Self-Help Techniques: Reality Return And Body Connection

Video: Self-Help Techniques: Reality Return And Body Connection

Video: Self-Help Techniques: Reality Return And Body Connection
Video: CBT Self Help for Anxiety 2024, May
Self-Help Techniques: Reality Return And Body Connection
Self-Help Techniques: Reality Return And Body Connection
Anonim

Return to Reality Techniques

Purpose: stabilization of the emotional state, reduction of frustration.

Option number 1. Take a look around the sides:

a) a simpler option: name at least 5 of any objects that you see (best of all, out loud); a more complicated option (with a more intense emotional state): name several objects of the same color in the room, then several more of a different color (for example: 5 yellow objects, 5 white objects);

b) choose some object purposefully or one that accidentally came into view and describe it in as much detail as possible. You can do this silently, aloud, or in writing.

Option number 2. Can be done in any comfortable position. Defocus your gaze and try to capture as many objects as possible that you can see at the same time (both to your right and left). Try to hold this extended attention for a couple of minutes (or whatever you can get). Relax and return to the starting position. Repeat if necessary.

Option number 3. Stand by the window or out onto the balcony / courtyard. Feel the firm support of your feet. Try to breathe as deeply and evenly as possible. Look into the distance, take a look at the big picture, look at the sky. Look closely, examine in more detail everything that you see / notice in the moment here-and-now.

Connect your body: movement and relaxation

Purpose: stabilization of the emotional state, the inclusion of the body in the process of living emotions, relaxation.

People with disabilities can try to adapt these exercises as much as possible for themselves.

Option number 1. Any intense physical activity available to you will do: cycling, squats, push-ups, running, etc. Dancing works especially well with music that literally "makes" you move. Rhythmic movements to music can help relieve stress at the body level. Effective (and effective) - to connect loud singing (if conditions permit).

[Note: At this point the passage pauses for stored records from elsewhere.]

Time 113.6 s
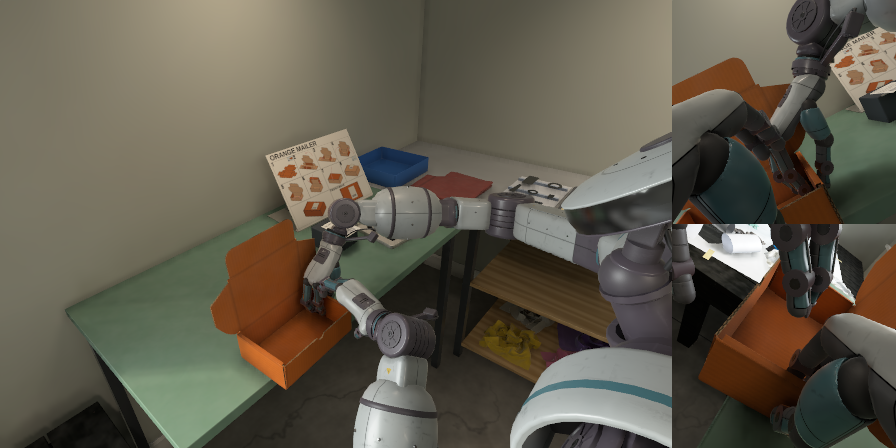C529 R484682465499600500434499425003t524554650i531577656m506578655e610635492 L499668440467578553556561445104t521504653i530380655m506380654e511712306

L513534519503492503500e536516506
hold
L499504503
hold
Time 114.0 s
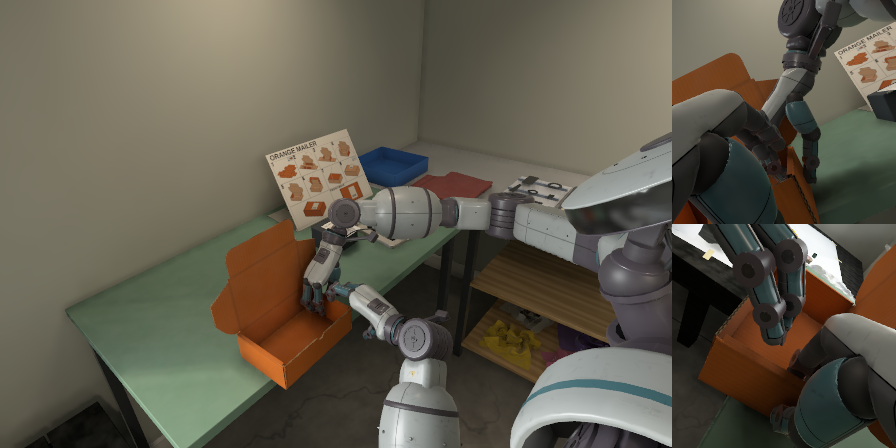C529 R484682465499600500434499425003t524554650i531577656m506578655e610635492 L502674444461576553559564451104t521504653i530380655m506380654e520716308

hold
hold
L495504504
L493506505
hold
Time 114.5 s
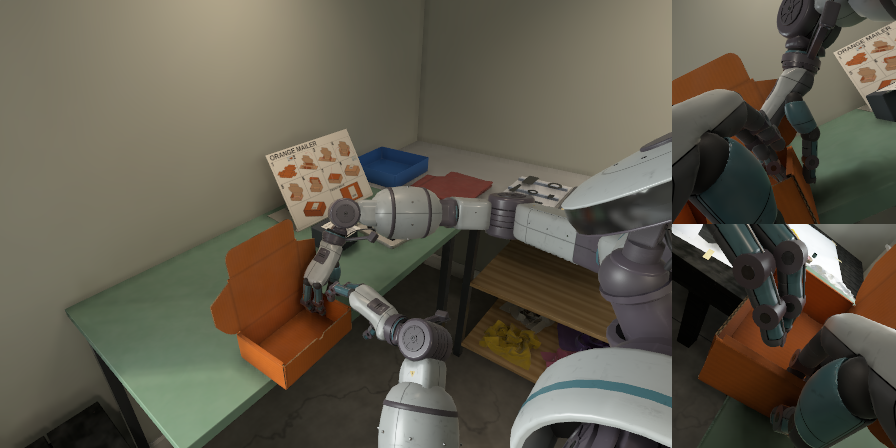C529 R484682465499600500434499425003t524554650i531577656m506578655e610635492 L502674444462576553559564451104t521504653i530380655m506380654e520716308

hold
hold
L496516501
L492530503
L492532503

Option number 2. "Blot". Lie on the floor or other surface that is not too soft. Imagine yourself as a blot, "spread" on the floor. Scan your body with your inner gaze and try to “spread out” as much as possible, relaxing all its parts (feet, hands, fingers and toes, back, neck, back of the head, face). Make sure you have enough space and not be disturbed for at least 5 minutes. You can do this exercise with an alarm clock.

Option number 3. Tension / relaxation. It is done at least 5 times. Monitor your breathing during breaks. Do it while sitting or standing. Feet on the floor. Clench your fists tightly, tense your leg muscles with all your might, tense your face muscles. Count to 5, abruptly relax your whole body, literally dumping yourself the burden of emotional experiences.